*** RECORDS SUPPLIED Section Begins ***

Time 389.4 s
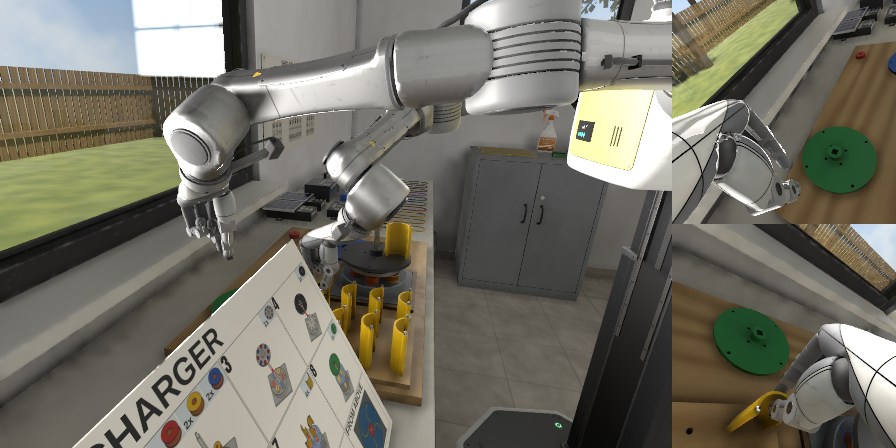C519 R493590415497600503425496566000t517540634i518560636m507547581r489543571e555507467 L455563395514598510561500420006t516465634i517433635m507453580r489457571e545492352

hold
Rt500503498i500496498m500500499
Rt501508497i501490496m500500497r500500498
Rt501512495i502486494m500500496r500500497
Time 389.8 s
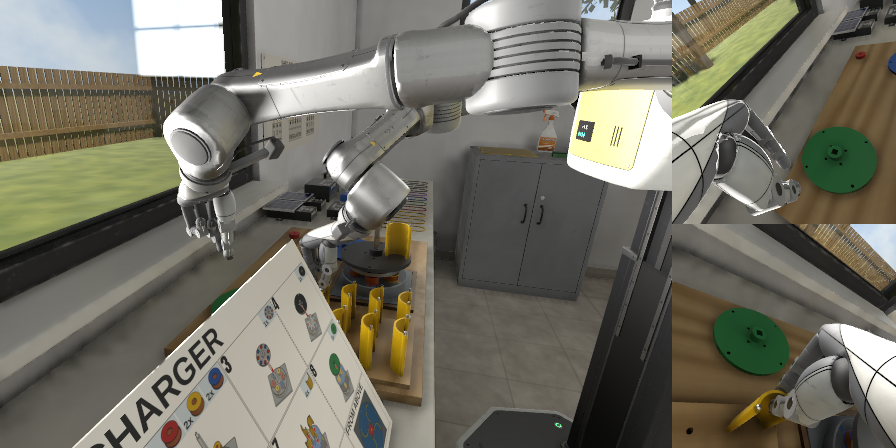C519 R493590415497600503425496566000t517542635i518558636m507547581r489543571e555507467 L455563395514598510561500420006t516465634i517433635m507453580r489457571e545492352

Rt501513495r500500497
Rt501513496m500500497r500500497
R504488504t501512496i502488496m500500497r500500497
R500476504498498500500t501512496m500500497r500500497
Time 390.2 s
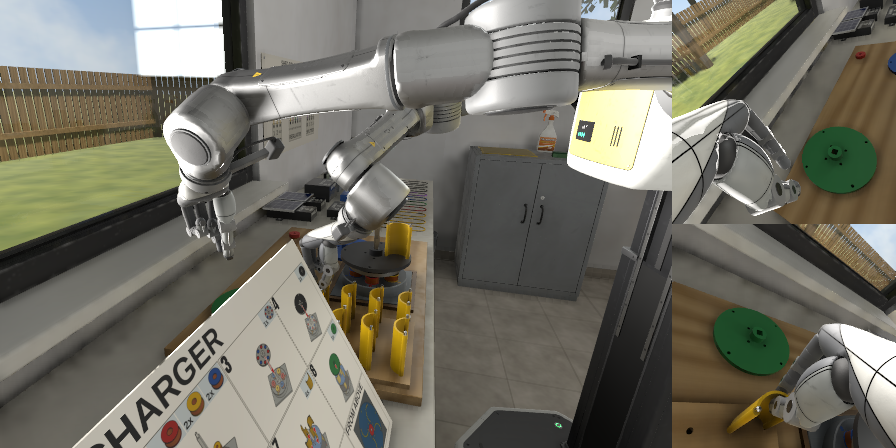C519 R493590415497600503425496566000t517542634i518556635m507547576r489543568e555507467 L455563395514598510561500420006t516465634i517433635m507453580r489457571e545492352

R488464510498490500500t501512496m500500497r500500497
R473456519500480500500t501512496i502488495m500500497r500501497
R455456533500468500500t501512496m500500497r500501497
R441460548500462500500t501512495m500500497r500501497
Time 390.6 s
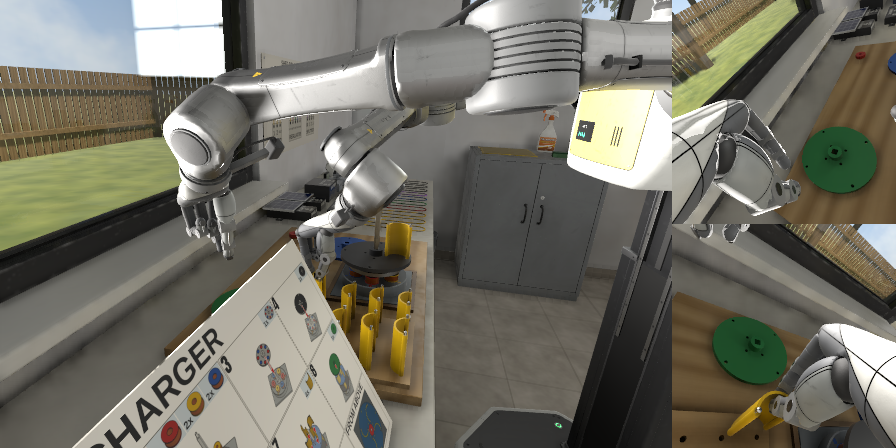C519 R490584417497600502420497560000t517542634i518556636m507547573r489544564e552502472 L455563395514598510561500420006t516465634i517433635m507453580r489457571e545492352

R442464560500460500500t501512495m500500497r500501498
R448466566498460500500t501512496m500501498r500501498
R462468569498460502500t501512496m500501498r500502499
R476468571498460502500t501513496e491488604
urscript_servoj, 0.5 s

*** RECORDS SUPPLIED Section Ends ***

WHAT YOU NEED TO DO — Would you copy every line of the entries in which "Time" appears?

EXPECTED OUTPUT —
Time 389.4 s
Time 389.8 s
Time 390.2 s
Time 390.6 s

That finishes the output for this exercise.